RuCo
Electronic, 2016
RuPaul increasingly returns to her roots. Her first breakthrough hit song Supermodel (You Better Work) is a repetitive track that is more suited to the 1980’s dance floor, and in Butch Queen, she embraces the electronic elements once again, only this time the dance sensibilities are tweaked to be more contemporary-sounding. This is definitely music made for gay clubs, so people expecting duets with Michelle Visage and Alyssa Edwards are going to be heartbroken. Not that such absence is necessarily a bad thing – usual producer Lucian Piane’s absence is especially most welcome. Unfortunately, the end result is uneven, even messy.
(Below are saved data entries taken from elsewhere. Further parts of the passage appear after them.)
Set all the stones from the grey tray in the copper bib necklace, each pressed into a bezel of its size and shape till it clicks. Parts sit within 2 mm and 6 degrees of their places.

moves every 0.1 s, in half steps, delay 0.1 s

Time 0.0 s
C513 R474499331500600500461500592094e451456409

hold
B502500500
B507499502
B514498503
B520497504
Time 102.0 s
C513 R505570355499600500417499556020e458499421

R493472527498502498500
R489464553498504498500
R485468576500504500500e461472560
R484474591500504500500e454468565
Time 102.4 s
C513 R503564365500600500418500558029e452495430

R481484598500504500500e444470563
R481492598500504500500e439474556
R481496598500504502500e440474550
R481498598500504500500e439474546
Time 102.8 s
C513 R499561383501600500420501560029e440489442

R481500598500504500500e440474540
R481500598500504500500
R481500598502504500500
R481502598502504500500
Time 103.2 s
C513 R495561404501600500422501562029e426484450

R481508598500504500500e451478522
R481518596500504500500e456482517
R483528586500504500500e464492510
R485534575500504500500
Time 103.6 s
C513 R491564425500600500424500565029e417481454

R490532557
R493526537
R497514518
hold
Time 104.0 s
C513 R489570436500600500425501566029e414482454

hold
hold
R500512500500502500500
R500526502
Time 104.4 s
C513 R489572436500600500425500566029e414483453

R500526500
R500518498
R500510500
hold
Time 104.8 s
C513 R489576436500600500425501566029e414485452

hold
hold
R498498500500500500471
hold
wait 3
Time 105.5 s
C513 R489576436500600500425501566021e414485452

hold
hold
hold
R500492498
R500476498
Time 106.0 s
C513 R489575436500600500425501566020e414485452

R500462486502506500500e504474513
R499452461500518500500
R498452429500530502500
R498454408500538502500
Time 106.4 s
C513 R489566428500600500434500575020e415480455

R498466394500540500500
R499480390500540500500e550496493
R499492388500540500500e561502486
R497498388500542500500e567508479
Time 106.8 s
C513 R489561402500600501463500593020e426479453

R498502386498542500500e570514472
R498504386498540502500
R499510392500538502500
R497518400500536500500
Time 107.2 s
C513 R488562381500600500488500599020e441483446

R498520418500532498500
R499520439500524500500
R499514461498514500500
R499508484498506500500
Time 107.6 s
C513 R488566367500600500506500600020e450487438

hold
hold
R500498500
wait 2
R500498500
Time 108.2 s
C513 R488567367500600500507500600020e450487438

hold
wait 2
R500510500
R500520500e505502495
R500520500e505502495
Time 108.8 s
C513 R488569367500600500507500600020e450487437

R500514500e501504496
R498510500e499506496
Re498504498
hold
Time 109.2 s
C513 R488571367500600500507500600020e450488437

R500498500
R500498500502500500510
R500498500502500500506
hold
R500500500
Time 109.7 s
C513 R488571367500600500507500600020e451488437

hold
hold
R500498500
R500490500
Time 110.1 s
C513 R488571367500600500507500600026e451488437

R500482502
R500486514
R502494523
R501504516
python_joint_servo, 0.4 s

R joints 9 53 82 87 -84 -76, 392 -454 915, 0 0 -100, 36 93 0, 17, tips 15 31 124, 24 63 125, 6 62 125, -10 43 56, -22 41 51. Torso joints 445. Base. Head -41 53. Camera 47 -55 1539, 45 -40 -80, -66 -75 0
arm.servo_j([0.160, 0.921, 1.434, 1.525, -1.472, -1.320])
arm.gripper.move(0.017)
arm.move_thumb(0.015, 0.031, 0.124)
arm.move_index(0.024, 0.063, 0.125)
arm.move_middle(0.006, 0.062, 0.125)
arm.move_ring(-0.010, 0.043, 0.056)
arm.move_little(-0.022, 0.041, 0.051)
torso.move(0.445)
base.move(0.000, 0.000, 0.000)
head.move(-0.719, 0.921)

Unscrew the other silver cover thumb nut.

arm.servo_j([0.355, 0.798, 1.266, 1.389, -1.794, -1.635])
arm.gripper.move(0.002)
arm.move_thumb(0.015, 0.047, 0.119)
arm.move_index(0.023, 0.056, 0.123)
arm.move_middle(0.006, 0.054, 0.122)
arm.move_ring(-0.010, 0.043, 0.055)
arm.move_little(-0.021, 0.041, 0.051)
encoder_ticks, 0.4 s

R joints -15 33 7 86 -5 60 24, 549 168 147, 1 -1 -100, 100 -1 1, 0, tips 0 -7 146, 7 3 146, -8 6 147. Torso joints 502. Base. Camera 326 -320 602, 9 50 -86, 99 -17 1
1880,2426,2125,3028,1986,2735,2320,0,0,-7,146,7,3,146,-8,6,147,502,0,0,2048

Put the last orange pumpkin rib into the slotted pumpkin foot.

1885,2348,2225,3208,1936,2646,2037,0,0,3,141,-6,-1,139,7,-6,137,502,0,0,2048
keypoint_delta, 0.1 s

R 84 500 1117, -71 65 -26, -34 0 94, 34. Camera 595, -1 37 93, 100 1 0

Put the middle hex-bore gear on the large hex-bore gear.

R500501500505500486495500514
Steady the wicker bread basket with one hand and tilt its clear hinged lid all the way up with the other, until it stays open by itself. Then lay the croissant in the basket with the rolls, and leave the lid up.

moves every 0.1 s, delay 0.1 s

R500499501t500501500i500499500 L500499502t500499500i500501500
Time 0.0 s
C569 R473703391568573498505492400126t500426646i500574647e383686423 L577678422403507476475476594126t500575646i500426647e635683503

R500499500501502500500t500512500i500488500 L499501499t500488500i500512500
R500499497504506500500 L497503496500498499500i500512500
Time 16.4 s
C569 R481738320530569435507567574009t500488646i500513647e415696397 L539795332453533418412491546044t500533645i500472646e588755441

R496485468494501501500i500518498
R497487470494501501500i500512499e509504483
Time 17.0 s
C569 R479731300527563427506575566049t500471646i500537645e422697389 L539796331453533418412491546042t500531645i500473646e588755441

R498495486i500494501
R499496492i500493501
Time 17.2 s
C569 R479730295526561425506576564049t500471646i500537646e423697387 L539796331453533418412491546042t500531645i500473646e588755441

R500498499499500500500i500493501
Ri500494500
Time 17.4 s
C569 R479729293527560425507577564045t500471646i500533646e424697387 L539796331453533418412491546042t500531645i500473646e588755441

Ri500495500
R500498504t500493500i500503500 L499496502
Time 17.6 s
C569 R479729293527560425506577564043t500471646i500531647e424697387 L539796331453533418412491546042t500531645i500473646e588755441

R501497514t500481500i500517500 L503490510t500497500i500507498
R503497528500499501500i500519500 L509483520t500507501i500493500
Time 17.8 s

In tracks like High Fashion Labels and Drop – which could be a sequel to Supermodel (You Better Work) – things come together perfectly; the beats, the dubs, the libs – they all fit. And then we have tracks like Cha Cha Bitch and Nothing Nice which are just messy, with RuPaul just repeating lines that she hopes would be memes over some throbbing, discordant anonymous beat. Maybe those are his artistic statement reflecting the juvenile and intelligence-free state of the more ridiculous fans of RuPaul’s Drag Race, perhaps, or maybe they are just bad music created on a tight budget. There are moments when the tracks actually resemble something one can sing along – You Wear It Well, Legends, Be Someone (which features Taylor Dayne) – although they still most likely work better on the dance floor.
In many ways, this is a better effort than RuPaul’s last few efforts, but there is still enough of a hot mess element to the proceedings to make this one as much a miss as it is a hit.